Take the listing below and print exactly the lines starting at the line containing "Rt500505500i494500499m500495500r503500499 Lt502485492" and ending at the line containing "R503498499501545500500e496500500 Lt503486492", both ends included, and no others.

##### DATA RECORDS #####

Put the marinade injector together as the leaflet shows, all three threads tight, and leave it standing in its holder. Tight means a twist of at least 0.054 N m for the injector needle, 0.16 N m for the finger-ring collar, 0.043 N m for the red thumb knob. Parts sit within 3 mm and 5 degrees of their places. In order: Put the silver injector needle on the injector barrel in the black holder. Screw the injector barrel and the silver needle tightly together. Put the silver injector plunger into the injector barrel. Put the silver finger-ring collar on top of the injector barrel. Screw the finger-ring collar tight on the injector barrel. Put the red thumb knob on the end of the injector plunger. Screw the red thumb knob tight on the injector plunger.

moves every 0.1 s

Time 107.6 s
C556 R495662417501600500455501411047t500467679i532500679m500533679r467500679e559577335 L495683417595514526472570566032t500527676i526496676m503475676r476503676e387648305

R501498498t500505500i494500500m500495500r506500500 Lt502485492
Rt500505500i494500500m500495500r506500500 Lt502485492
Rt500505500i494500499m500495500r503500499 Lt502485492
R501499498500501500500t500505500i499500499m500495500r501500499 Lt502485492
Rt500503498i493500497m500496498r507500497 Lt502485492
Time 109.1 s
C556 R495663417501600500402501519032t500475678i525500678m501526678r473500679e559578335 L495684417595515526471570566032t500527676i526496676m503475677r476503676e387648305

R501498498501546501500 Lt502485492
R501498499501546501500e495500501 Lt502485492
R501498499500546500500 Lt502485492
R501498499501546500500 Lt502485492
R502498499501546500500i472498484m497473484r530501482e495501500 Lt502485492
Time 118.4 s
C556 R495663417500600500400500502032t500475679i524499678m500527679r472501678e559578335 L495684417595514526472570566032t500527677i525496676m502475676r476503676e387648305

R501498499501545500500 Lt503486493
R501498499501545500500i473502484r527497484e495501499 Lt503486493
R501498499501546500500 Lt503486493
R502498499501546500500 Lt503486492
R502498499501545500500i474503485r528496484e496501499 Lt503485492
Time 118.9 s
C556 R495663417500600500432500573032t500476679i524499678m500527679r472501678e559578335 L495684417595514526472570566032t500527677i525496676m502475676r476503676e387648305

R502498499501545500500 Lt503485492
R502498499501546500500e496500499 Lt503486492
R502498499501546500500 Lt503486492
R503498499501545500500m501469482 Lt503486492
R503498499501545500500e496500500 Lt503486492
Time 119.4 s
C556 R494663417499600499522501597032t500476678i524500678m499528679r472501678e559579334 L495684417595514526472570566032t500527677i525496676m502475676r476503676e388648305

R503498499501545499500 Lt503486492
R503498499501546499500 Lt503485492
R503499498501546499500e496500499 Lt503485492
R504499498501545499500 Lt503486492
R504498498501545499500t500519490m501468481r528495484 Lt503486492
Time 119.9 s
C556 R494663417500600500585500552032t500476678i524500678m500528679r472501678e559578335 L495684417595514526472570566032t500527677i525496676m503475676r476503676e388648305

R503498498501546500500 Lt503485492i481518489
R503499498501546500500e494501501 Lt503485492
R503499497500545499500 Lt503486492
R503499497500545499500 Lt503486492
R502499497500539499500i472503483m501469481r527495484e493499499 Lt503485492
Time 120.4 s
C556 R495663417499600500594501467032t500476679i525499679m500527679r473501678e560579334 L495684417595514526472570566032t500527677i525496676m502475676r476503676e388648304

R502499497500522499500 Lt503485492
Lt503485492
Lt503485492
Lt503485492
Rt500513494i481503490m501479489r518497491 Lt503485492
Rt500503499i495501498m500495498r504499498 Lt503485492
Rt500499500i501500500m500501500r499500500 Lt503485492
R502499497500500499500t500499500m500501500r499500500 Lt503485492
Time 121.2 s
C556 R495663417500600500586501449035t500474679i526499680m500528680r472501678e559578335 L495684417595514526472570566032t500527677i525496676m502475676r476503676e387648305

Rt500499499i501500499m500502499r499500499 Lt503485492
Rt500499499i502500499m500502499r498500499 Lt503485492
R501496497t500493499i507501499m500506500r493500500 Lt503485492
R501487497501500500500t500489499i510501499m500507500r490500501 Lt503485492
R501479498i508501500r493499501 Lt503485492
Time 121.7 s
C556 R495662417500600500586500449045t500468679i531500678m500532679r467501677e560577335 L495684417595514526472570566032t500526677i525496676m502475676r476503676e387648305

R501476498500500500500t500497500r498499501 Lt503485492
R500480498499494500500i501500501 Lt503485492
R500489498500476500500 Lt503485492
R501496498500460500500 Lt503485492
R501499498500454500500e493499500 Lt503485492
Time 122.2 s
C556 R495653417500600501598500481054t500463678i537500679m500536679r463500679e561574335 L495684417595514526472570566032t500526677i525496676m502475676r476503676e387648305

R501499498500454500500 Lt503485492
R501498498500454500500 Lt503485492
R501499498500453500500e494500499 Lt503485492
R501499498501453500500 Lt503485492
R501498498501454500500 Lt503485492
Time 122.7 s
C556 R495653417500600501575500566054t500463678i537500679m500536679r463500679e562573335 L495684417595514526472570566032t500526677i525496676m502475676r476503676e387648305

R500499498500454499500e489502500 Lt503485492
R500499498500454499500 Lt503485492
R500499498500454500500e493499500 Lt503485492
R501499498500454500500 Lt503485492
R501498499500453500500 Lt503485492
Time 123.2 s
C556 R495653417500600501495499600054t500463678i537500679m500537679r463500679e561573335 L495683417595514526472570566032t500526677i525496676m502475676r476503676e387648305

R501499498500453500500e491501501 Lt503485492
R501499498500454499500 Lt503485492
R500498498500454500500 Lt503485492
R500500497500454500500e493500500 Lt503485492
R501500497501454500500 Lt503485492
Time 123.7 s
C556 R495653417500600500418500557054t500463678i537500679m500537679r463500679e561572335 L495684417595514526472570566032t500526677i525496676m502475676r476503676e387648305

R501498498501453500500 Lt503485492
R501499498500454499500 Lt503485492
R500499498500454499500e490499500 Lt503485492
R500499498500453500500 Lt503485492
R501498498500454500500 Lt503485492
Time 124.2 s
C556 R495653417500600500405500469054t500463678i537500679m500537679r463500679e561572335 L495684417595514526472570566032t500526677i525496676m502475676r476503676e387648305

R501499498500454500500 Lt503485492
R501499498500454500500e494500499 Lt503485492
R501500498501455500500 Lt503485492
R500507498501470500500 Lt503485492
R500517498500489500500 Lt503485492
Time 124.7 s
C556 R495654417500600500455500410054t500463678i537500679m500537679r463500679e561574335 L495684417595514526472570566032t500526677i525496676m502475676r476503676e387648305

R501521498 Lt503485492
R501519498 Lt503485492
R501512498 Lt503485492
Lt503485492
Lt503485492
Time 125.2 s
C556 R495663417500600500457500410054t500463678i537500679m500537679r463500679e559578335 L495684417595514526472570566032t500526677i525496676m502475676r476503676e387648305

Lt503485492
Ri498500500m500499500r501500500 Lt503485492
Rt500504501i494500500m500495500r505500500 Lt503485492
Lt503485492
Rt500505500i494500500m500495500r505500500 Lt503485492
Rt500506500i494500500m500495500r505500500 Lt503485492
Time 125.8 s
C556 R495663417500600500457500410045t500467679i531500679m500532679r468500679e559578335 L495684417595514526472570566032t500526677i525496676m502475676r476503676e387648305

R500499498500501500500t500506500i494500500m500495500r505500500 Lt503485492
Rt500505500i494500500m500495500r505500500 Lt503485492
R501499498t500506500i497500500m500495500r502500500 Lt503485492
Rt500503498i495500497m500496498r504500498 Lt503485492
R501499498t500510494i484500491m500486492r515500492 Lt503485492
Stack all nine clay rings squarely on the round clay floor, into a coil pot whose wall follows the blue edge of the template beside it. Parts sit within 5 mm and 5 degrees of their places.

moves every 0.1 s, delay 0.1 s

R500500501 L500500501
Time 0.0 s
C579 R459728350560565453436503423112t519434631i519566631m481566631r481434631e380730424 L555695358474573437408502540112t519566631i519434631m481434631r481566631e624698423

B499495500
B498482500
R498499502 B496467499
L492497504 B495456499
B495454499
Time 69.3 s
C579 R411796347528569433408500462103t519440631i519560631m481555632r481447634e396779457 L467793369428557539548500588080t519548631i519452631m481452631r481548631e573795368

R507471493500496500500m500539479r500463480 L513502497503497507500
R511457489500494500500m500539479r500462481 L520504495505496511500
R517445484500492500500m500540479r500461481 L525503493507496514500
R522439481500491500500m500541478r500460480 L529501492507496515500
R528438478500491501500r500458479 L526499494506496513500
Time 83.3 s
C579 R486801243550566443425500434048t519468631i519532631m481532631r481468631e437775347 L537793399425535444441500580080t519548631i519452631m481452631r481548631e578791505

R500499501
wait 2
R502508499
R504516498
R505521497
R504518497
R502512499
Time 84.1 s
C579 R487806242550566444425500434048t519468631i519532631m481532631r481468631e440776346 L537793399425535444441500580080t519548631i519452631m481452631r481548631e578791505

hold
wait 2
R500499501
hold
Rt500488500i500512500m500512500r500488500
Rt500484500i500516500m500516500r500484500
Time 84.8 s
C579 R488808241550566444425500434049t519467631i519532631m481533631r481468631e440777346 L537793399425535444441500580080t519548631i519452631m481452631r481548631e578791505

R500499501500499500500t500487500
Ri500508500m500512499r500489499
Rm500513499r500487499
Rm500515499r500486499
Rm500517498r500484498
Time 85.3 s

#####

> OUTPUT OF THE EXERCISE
Rt500505500i494500499m500495500r503500499 Lt502485492
R501499498500501500500t500505500i499500499m500495500r501500499 Lt502485492
Rt500503498i493500497m500496498r507500497 Lt502485492
Time 109.1 s
C556 R495663417501600500402501519032t500475678i525500678m501526678r473500679e559578335 L495684417595515526471570566032t500527676i526496676m503475677r476503676e387648305

R501498498501546501500 Lt502485492
R501498499501546501500e495500501 Lt502485492
R501498499500546500500 Lt502485492
R501498499501546500500 Lt502485492
R502498499501546500500i472498484m497473484r530501482e495501500 Lt502485492
Time 118.4 s
C556 R495663417500600500400500502032t500475679i524499678m500527679r472501678e559578335 L495684417595514526472570566032t500527677i525496676m502475676r476503676e387648305

R501498499501545500500 Lt503486493
R501498499501545500500i473502484r527497484e495501499 Lt503486493
R501498499501546500500 Lt503486493
R502498499501546500500 Lt503486492
R502498499501545500500i474503485r528496484e496501499 Lt503485492
Time 118.9 s
C556 R495663417500600500432500573032t500476679i524499678m500527679r472501678e559578335 L495684417595514526472570566032t500527677i525496676m502475676r476503676e387648305

R502498499501545500500 Lt503485492
R502498499501546500500e496500499 Lt503486492
R502498499501546500500 Lt503486492
R503498499501545500500m501469482 Lt503486492
R503498499501545500500e496500500 Lt503486492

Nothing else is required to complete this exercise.